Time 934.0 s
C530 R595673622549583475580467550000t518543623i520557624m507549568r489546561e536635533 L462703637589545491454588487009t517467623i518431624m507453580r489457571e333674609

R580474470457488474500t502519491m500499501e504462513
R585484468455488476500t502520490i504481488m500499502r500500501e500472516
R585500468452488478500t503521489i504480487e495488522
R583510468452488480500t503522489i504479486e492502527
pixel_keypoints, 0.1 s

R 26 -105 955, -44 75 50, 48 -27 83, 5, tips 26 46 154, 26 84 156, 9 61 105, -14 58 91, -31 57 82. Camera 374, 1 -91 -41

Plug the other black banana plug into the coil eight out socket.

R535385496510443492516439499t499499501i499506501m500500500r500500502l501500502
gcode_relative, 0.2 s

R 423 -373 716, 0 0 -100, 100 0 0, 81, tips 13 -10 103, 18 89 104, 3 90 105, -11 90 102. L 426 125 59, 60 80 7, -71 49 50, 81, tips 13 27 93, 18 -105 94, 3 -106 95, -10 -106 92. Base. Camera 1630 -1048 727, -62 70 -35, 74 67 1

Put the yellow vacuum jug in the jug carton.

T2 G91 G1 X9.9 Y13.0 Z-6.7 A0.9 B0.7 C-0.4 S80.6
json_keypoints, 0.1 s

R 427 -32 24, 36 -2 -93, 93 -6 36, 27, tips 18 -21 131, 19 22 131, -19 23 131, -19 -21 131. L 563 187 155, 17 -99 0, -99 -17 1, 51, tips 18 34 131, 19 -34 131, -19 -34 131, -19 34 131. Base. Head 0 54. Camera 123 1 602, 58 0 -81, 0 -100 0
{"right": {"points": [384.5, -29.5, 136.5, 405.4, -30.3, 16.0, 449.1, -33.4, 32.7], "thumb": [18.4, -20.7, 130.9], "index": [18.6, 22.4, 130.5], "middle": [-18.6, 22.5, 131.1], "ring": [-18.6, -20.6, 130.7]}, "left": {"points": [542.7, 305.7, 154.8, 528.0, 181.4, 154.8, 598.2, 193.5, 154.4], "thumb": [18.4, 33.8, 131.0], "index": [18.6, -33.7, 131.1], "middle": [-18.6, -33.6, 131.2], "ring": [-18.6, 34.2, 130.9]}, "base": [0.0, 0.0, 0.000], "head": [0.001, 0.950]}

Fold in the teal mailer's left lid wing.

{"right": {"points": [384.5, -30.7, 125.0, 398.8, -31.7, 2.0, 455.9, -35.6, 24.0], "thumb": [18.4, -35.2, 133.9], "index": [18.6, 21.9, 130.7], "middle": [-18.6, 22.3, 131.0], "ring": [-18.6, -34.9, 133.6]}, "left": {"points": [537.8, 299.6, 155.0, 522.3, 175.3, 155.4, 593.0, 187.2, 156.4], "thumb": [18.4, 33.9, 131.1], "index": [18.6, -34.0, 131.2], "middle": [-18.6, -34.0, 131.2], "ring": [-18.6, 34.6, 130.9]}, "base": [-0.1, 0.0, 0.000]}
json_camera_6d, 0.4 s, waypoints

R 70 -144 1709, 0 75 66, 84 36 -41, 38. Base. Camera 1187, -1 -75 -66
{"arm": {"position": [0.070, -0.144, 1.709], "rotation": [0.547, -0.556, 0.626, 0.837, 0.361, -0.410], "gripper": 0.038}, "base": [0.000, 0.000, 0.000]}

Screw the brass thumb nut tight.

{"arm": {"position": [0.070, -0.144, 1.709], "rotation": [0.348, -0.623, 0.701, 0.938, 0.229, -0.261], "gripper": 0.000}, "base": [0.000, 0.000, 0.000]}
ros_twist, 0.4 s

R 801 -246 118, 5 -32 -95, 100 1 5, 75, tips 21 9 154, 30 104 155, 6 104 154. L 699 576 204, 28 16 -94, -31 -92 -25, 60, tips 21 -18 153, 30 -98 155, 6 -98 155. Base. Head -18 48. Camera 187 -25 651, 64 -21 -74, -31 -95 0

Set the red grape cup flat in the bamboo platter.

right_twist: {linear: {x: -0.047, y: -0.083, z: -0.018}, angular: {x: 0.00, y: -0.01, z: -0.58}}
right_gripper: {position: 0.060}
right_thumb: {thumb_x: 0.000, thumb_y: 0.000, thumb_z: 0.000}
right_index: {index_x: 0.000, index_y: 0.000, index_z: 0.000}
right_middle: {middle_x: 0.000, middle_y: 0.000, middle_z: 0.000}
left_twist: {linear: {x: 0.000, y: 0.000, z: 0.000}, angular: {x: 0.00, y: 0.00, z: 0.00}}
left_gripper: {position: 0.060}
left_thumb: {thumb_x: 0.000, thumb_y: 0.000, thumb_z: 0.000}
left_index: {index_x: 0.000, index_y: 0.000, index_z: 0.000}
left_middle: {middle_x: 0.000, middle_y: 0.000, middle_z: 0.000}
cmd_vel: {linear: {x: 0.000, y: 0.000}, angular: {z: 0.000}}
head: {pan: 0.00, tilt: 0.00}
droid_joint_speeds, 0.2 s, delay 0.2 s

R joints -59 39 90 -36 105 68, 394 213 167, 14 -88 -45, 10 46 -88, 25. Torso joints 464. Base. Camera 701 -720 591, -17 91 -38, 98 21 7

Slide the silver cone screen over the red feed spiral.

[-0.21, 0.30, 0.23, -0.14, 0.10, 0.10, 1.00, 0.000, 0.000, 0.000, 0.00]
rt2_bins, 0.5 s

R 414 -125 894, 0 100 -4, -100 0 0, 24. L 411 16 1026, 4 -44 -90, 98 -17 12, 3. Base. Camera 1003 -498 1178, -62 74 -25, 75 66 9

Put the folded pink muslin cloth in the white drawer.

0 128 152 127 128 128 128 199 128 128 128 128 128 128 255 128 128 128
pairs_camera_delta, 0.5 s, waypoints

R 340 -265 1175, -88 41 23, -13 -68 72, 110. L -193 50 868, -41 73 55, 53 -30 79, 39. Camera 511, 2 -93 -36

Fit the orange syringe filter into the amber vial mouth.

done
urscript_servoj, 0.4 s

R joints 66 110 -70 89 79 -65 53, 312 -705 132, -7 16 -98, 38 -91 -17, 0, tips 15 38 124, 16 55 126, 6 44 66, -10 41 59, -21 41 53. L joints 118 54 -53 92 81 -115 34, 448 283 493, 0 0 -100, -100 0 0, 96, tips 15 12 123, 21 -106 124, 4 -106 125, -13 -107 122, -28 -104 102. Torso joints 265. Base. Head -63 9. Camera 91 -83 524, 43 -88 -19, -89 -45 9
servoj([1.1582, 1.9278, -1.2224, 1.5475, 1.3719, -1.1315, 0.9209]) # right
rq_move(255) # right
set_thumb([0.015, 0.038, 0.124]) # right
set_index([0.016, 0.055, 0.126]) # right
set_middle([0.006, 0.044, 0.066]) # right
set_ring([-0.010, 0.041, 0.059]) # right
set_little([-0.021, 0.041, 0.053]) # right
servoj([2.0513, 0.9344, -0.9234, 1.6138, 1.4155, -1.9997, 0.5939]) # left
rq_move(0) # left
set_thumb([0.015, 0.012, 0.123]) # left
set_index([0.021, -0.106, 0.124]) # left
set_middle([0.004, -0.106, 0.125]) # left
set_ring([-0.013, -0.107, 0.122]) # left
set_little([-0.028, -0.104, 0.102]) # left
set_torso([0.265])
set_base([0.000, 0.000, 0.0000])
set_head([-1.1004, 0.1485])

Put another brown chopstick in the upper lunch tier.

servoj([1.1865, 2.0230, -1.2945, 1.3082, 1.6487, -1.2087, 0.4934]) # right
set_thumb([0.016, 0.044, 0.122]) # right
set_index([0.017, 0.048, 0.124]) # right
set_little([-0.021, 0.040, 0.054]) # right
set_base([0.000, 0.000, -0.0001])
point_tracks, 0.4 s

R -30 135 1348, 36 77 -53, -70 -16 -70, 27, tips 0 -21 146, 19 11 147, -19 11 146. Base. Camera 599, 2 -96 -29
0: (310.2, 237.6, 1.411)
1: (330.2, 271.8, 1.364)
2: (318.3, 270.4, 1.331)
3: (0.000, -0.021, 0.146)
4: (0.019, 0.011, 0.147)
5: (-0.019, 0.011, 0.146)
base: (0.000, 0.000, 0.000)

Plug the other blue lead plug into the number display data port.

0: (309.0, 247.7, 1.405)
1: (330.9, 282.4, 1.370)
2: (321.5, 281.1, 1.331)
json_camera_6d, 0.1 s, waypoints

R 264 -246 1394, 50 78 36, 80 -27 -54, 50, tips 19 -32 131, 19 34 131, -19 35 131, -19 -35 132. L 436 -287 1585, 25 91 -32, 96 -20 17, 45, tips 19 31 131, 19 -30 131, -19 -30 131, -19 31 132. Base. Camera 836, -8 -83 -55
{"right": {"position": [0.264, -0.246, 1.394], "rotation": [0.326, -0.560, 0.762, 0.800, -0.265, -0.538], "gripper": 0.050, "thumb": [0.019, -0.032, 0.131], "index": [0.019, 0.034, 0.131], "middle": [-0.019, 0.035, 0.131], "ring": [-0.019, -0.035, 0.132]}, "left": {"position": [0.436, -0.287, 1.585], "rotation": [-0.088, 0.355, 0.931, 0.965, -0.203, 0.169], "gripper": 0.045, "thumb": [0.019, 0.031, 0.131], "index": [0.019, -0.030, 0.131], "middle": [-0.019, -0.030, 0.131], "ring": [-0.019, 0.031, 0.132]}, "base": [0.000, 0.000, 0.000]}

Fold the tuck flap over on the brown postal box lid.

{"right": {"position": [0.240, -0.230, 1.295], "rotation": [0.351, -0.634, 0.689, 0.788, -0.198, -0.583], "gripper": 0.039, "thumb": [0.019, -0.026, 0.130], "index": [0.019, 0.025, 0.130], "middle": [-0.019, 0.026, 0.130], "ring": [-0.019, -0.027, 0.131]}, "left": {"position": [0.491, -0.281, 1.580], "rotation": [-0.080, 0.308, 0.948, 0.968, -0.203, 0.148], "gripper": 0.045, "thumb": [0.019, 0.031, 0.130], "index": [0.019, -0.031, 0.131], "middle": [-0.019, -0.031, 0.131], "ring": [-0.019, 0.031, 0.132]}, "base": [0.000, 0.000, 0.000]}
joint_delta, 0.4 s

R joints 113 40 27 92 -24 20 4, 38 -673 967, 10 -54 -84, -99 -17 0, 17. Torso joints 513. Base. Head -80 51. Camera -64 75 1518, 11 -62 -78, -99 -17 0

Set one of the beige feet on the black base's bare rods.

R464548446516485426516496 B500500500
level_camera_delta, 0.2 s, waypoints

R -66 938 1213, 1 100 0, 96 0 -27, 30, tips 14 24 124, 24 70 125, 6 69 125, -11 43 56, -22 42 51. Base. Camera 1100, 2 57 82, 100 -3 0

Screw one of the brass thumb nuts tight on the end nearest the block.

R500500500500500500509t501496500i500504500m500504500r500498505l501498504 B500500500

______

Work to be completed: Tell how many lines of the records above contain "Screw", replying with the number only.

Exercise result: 2